Richmond is also $131.5 million in debt, which Peterson said in an e-mail was not a significant amount of money compared to the university's total assets -- valued at $2.6 billion as of June 30. The debt is 5 percent of that.
The school acquires debt to pay for new construction costs and other such projects. University officials said that when the school announces a new project, it begins construction as soon as possible, meaning the school must borrow money initially and raise the rest from alumni and other donors later.
John Earl, chairman of the finance department at the E. Claiborne Robins School of Business, said the debt was a healthy amount even in today's financial climate.
"I don't think that there is any question as to the school's ability to pay that money back," Earl said. "Now, it's questionable that we would be able to add any more debt with the credit market the way it is."
The university is planning aggressive construction projects in the coming months, including a new football stadium, road construction, the Weinstein International Center and renovation of the Tyler Haynes Commons.
University officials said projects such as the new football stadium and the Weinstein Center, were already well funded before construction efforts began.

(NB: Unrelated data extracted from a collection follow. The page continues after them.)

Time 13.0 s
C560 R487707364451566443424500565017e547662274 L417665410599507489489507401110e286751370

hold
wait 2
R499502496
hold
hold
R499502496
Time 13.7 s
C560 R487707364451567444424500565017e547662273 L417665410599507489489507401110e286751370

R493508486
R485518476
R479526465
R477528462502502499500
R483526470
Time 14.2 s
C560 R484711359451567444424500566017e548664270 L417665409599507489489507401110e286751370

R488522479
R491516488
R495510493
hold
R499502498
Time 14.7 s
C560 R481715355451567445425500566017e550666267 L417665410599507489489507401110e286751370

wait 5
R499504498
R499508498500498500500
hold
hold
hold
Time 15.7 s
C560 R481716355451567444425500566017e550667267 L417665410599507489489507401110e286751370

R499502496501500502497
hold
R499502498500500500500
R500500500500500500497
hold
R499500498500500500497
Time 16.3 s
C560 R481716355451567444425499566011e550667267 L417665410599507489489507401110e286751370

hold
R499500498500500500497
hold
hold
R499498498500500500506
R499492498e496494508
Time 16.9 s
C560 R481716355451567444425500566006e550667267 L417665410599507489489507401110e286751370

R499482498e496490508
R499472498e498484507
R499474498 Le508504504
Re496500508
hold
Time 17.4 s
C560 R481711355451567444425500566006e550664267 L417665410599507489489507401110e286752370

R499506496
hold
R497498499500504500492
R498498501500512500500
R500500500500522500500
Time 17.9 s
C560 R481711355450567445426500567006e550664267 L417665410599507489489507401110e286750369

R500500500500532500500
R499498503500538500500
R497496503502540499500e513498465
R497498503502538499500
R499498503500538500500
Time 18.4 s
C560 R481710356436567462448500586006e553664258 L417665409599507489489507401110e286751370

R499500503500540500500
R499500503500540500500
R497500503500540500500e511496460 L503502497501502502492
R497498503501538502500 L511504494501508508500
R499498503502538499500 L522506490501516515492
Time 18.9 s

An inability to add new debt could delay the start of some of these projects, but Peterson said it was too soon to say whether any university construction would be put on hold.
The university's budget stands to be squeezed even more by projected increases in energy costs. Already this summer the university was faced with an overall increase in electric utility rates by 30 percent, said Ayers.
Peterson echoed Ayers in saying that students should not worry about the university's financial future.
"Market declines occur from time to time," he said. The school has had "excellent returns on its investments" in recent years, but that this academic year would be difficult, Peterson said.